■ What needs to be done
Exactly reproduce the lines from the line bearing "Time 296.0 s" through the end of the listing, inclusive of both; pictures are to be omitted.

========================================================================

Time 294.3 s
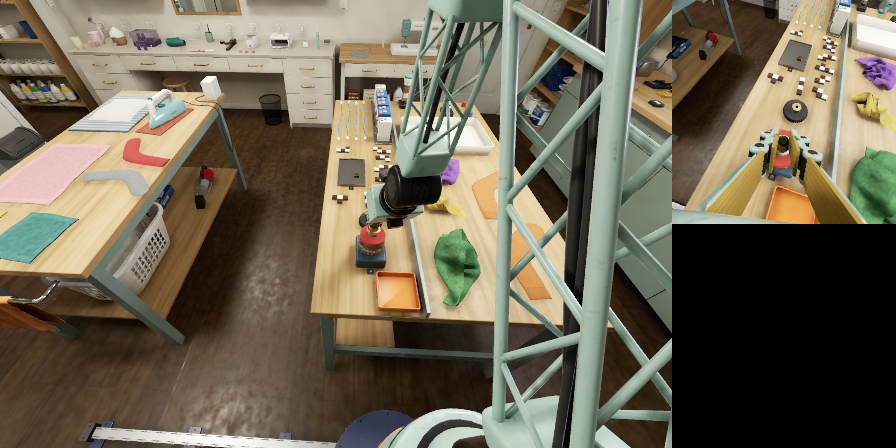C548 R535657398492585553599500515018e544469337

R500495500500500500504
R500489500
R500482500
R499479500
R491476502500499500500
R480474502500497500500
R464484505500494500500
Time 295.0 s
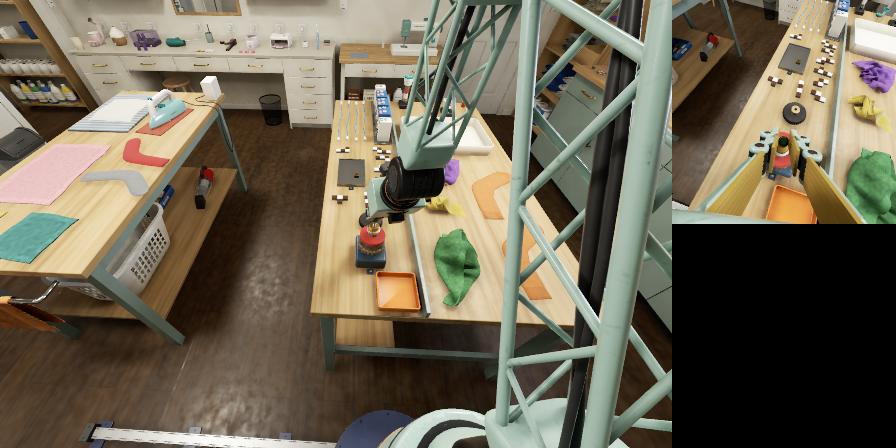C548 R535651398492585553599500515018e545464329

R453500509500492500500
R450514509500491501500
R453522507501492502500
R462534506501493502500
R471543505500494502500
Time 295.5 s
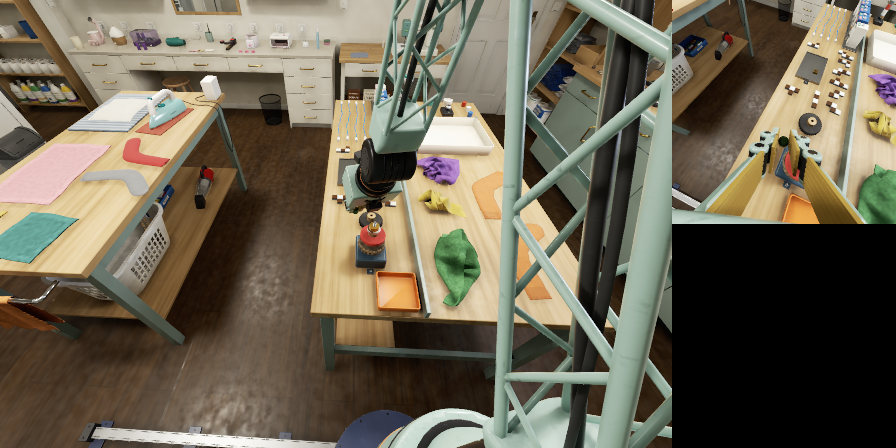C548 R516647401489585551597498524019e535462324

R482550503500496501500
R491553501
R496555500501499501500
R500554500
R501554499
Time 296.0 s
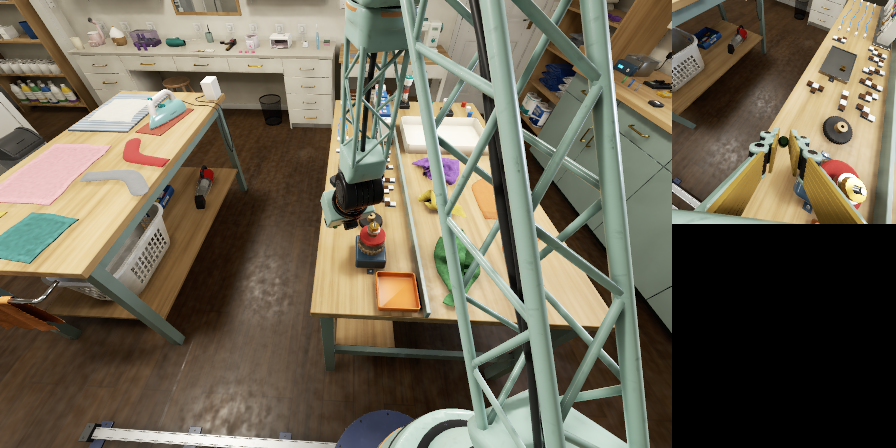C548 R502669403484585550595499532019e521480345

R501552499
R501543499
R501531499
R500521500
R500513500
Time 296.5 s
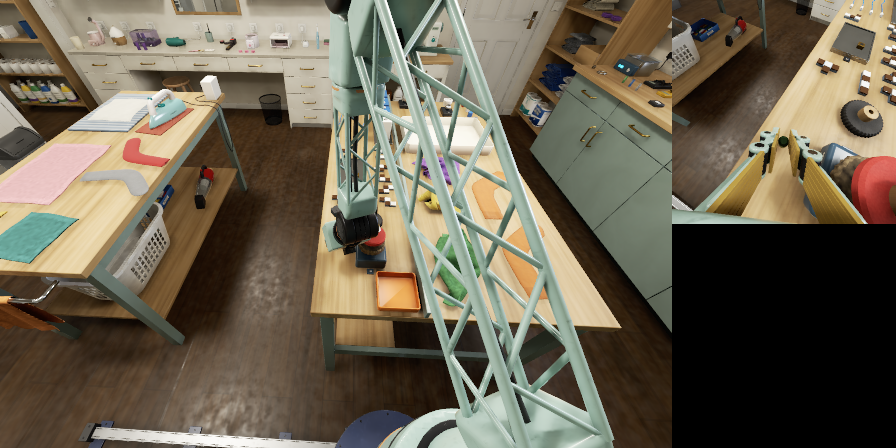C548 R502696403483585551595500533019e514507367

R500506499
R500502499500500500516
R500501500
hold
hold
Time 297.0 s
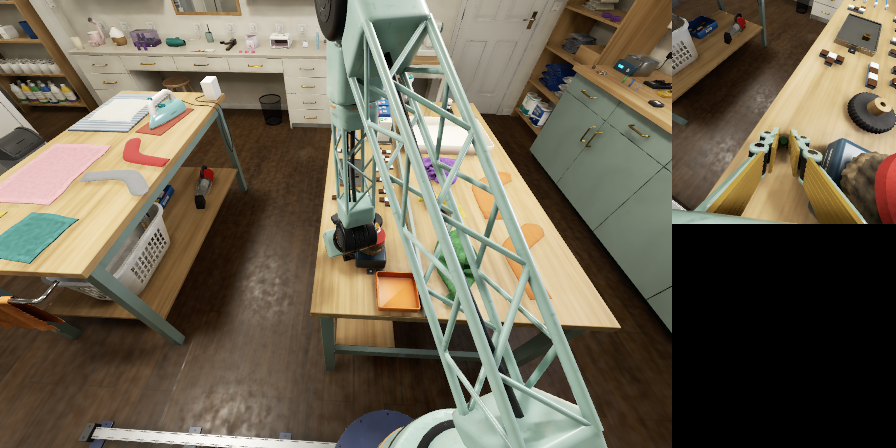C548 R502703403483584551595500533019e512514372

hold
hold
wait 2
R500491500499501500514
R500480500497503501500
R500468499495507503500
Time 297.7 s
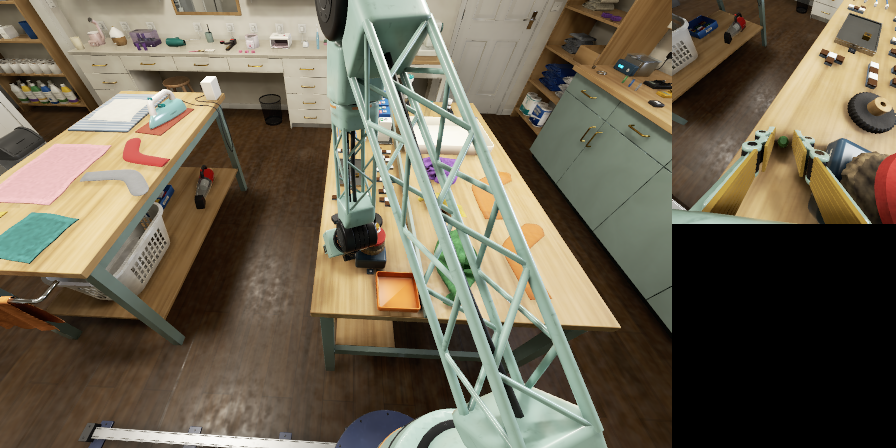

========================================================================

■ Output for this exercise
Time 296.0 s
C548 R502669403484585550595499532019e521480345

R501552499
R501543499
R501531499
R500521500
R500513500
Time 296.5 s
C548 R502696403483585551595500533019e514507367

R500506499
R500502499500500500516
R500501500
hold
hold
Time 297.0 s
C548 R502703403483584551595500533019e512514372

hold
hold
wait 2
R500491500499501500514
R500480500497503501500
R500468499495507503500
Time 297.7 s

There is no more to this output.